Por que se ignora todo o capítulo, a aula do seminário “Le Sinthome”, em que Lacan fala da relação entre o homem e a mulher?
Por que se desconhece, consequentemente, que nessa aula ele nos diz que quando o Sinthome corrige o nó no lugar da falha, “há relação sexual”?
Por que se enfatiza, a respeito do gozo fálico, que o desejo no qual se sustenta deixa o sujeito numa insatisfação tal que implicaria uma eternização do anseio que, enquanto insatisfeito, seria uma desgraça, idêntica à que significaria não atingir um gozo absoluto?

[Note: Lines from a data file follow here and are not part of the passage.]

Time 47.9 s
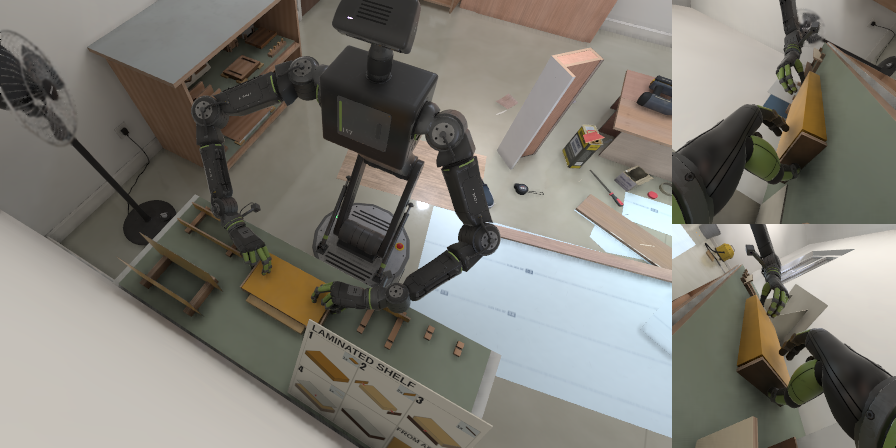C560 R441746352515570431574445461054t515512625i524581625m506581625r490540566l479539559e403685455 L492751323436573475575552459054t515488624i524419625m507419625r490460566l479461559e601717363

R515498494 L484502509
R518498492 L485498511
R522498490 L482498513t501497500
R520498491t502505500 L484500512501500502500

E poderia acrescentar outras questões. Por exemplo, sublinha-se o sem-sentido do Real, o fracasso da análise centrada no sentido e se desconhece — não a citam — a frase do seminário “Le Sinthome” segundo a qual nossa tarefa como analistas é devolver ao analisante o sentido.
A todas essas questões se responde desprezando o valor da palavra, reduzindo-a ao lugar do engano. Oferece-se, então, uma única alternativa possível: o encontro com o Real e seu sem-sentido.
Para sustentar essas teses, também excluem uma citação expressa, quase no final de seu ensino, de seu seminário intitulado “L’insu que sait de l’une-bévue s’aile à mourre”, na qual Lacan, ó surpresa!, fala da interpretação, de seu valor de verdade, da conjunção poética de som e sentido.
Que sustentação tem a univocidade dessas acentuações, dessas omissões, dessas tristes conclusões?
O Inconsciente é radicalmente Inconsciente, e seu destino é duplo: retorna e volta a ser recalcado.
A história da psicanálise o demonstra: não foi esta, por acaso, a razão do “Retorno a Freud” a que Lacan nos convidou ante os avanços adaptacionistas da Ego Psychology?
Que o desejo persista por uma insatisfação incompleta do gozo a que aponta é razão aceitável para que algum filósofo o questione. É conhecida a posição de Foucault, que desconfiava da falta na origem do desejo e rechaçava seu conceito ao mesmo tempo em que reivindicava, num neovitalismo, a busca de mais prazer. Seu amigo, Gilles Deleuze, o acalmava, dizendo-lhe que não se devia rechaçar o desejo, mas que ele tampouco aceitava sua causa na falta, e sim na força positiva da vida. Que nos diz a posição desses dois grandes pensadores que admiramos por seus textos valiosos? Que o saber não resguarda do rechaço à falta, do rechaço à castração. Não resguarda os filósofos e, digo, tampouco os analistas.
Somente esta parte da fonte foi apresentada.